I like this thread, it's relaxing, helps to get mind off stuff.

I thought these were funny, as secretary believe you me it's easy to have some crazy church announcements here's some I found posted online

FUNNY CHURCH BULLETIN MISTAKES

1. Don't let worry kill you - let the church help. 

2. Thursday night - Potluck supper. Prayer and medication to follow. 

3. Remember in prayer the many who are sick of our church and community. 

4. For those of you who have children and don't know it, we have a nursery downstairs. 

5. The rosebud on the alter this morning is to announce the birth of David Alan Belzer, the sin of Rev. and Mrs. Julius Belzer. 

6. This afternoon there will be a meeting in the South and North ends of the church. Children will be baptized at both ends. 

7. Tuesday at 4:00 PM there will be an ice cream social. All ladies giving milk will please come early. 

8. Wednesday the ladies liturgy will meet. Mrs. Johnson will sing "Put me in my little bed" accompanied by the pastor. 

9. Thursday at 5:00 PM there will be a meeting of the Little Mothers Club. All ladies wishing to be "Little Mothers" will meet with the Pastor in his study. 

10. This being Easter Sunday, we will ask Mrs. Lewis to come forward and lay an egg on the altar. 

11. The service will close with "Little Drops of Water." One of the ladies will start quietly and the rest of the congregation will join in. 

12. Next Sunday a special collection will be taken to defray the cost of the new carpet. All those wishing to do something on the new carpet will come forward and do so. 


13. The ladies of the church have cast off clothing of every kind. They can be seen in the church basement Saturday. 

14. A bean supper well be held on Tuesday evening in the church hall. Music will follow. 

15. At the evening service tonight, the sermon topic will be "What is heck?" Come early and listen to our choir practice. 

16. The Reverend Merriweather spoke briefly, much to the delight of the audience.
 

17. The eighth graders will be presenting Shakespeare's Hamlet in the church basement on Friday at 7:00 p.m. The congregation is invited to attend this tragedy. 

18. During the absence of our pastor we enjoyed the rare privilege of hearing a good sermon when J.F. Scubbs supplied our pulpit. 

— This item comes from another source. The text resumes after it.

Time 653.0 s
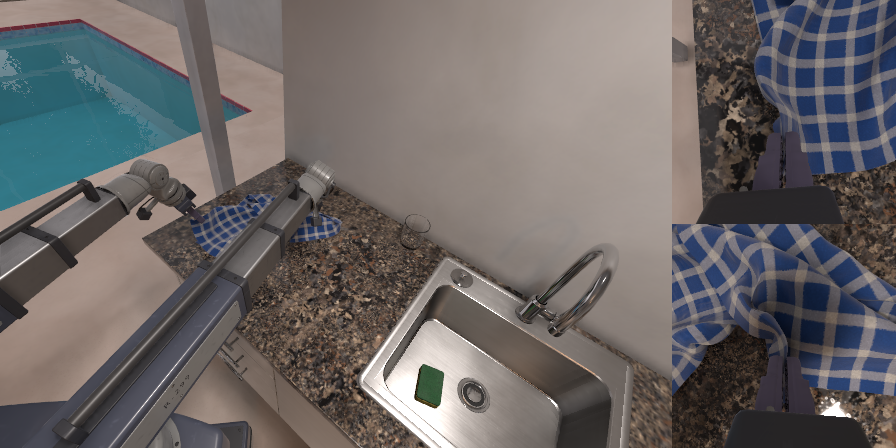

19. With a smile on his face, the pastor listened as the church choir sang the traditional hymn, "How Great Thou Art", as the rather large casket of the over 500 pound parishioner was wheeled out of the church. (submitted by Michael J. Lee, Website, Email) 

20. Following this morning's message will be a pubic profession of faith. (submitted by Rick Moore, Website, Email) 

21. The Senior Choir invites any member of the congregation who enjoys sinning to join the choir. 

22. Weight Watchers will meet at 7:00 pm at the First Presbyterian Church. Please use the large double door at the side entrance.
 


Christmas Cracker

I love the one with the little girl praying not to be late and then not to be shoved.  Brilliant.

Also loved Bernice`s no 4.  For those mothers that don't know it.

Thankyou for the laughs,

Carol

lynnmarie219

Thanks for the smiles Pooh and Bernice!